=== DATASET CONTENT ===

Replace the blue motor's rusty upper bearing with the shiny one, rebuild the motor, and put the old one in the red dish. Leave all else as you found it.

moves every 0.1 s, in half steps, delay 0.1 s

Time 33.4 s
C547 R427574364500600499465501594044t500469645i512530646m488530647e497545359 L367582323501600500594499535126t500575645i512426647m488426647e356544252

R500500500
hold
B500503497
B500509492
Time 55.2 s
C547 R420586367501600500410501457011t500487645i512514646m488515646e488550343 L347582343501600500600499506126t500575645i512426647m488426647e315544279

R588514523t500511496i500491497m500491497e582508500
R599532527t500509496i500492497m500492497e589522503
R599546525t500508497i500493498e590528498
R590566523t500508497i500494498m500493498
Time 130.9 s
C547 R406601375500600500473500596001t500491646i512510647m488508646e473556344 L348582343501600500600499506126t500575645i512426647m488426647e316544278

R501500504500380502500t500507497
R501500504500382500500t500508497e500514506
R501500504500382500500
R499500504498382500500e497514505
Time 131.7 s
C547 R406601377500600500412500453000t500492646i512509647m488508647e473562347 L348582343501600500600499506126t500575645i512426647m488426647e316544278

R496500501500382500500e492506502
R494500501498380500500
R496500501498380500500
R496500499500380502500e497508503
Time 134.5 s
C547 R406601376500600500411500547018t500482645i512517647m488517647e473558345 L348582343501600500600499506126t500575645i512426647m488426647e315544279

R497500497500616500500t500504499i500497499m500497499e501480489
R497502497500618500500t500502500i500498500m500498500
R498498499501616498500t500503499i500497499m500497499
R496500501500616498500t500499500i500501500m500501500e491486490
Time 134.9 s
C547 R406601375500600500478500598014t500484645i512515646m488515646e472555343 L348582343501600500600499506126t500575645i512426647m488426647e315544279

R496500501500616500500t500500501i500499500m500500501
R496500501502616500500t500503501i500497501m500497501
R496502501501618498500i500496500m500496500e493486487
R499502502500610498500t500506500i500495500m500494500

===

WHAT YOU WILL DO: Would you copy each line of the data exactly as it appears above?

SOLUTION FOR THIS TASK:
Replace the blue motor's rusty upper bearing with the shiny one, rebuild the motor, and put the old one in the red dish. Leave all else as you found it.

moves every 0.1 s, in half steps, delay 0.1 s

Time 33.4 s
C547 R427574364500600499465501594044t500469645i512530646m488530647e497545359 L367582323501600500594499535126t500575645i512426647m488426647e356544252

R500500500
hold
B500503497
B500509492
Time 55.2 s
C547 R420586367501600500410501457011t500487645i512514646m488515646e488550343 L347582343501600500600499506126t500575645i512426647m488426647e315544279

R588514523t500511496i500491497m500491497e582508500
R599532527t500509496i500492497m500492497e589522503
R599546525t500508497i500493498e590528498
R590566523t500508497i500494498m500493498
Time 130.9 s
C547 R406601375500600500473500596001t500491646i512510647m488508646e473556344 L348582343501600500600499506126t500575645i512426647m488426647e316544278

R501500504500380502500t500507497
R501500504500382500500t500508497e500514506
R501500504500382500500
R499500504498382500500e497514505
Time 131.7 s
C547 R406601377500600500412500453000t500492646i512509647m488508647e473562347 L348582343501600500600499506126t500575645i512426647m488426647e316544278

R496500501500382500500e492506502
R494500501498380500500
R496500501498380500500
R496500499500380502500e497508503
Time 134.5 s
C547 R406601376500600500411500547018t500482645i512517647m488517647e473558345 L348582343501600500600499506126t500575645i512426647m488426647e315544279

R497500497500616500500t500504499i500497499m500497499e501480489
R497502497500618500500t500502500i500498500m500498500
R498498499501616498500t500503499i500497499m500497499
R496500501500616498500t500499500i500501500m500501500e491486490
Time 134.9 s
C547 R406601375500600500478500598014t500484645i512515646m488515646e472555343 L348582343501600500600499506126t500575645i512426647m488426647e315544279

R496500501500616500500t500500501i500499500m500500501
R496500501502616500500t500503501i500497501m500497501
R496502501501618498500i500496500m500496500e493486487
R499502502500610498500t500506500i500495500m500494500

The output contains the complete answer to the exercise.